As a contract hire company it is quite surprising to discover the proportion of vehicles that are being treated as pool cars, it does make one wonder whether they can indeed all be, in the true sense, pool cars. It is important for a company to be aware of the rules governing company pool cars, as they really are quite specific and restrictive and of course a pool car is like red rag to bull when it comes to Inland Revenue.

For a car to qualify as a pool care there can be no private use. It is important to keep a log of all the journeys and mileage that the pool car has done and this should correspond with the vehicle's mileage. If occasionally an employee has to visit a client the following morning, it can be acceptable that they take the car home the previous evening, particularly if they have an early meeting and it would be out of their way to return to the office, to collect the car. If this were to happen on more than the odd occasion, Inland Revenue could well see it as private use.
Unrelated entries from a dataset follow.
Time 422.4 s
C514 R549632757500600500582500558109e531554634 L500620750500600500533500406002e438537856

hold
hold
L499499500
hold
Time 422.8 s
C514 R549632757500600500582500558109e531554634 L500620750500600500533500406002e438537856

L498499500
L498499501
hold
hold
There can be no private use of a company pool car; it cannot even be available for private use. The car has to be kept on the company premises overnight. Sometimes there is nowhere that a pool car can be kept on the company's premises, or as can often be the case, nowhere that is safe. Under these circumstances it would not seem unreasonable that a director or employee takes the vehicle home at night. This however is rarely acceptable to Inland Revenue. They will usually want to treat this as commuting, which is private use.

An alternative would be to take it to a lock up garage. Inland Revenue are however likely to look at the proximity of the garage to the office and the directors home, if it is closer to the directors home they will again want to treat this as private use. You could write to Inland Revenue to try to get clarification. However this is really putting your head above the parapet and will almost certainly be followed by a letter from the Revenue telling you that you are going to get a visit by an Inspector, a prospect few company directors will relish.

There are clear advantages from a tax point of view to having a pool car; 100% of the Vat can be claimed back on contract hire, if a car is purely for business use. But the potential complications with Inland Revenue can sometimes outweigh the advantages.

The Revenue will of course be looking at the type and value of the company pool car If it's a five year old Vauxhall or perhaps a Smart car its easy to see why that might not be everybody's first choice for personal use. If however the pool car is an Audi A8, the next question will be, what is the director driving home in at night? If it's a Ford Focus then it's not difficult to see why the Inspector might be slightly sceptical.

It is worth considering whether you company pool car is indeed a genuine company pool car. If it is not and in practice is a car for the director's own use, it may be time to consider making some changes to the way this is set up. If the car is on contract hire it can remain so but treated as a company car for the director. The tax that the director will pay could be grossed up and taken as a dividend. Alternatively a car could be taken on a personal contract hire basis rather than contract hire and again the cost of the car could be covered by a dividend that is paid to the director. The company accountants can usually help to advise which route may be more practical.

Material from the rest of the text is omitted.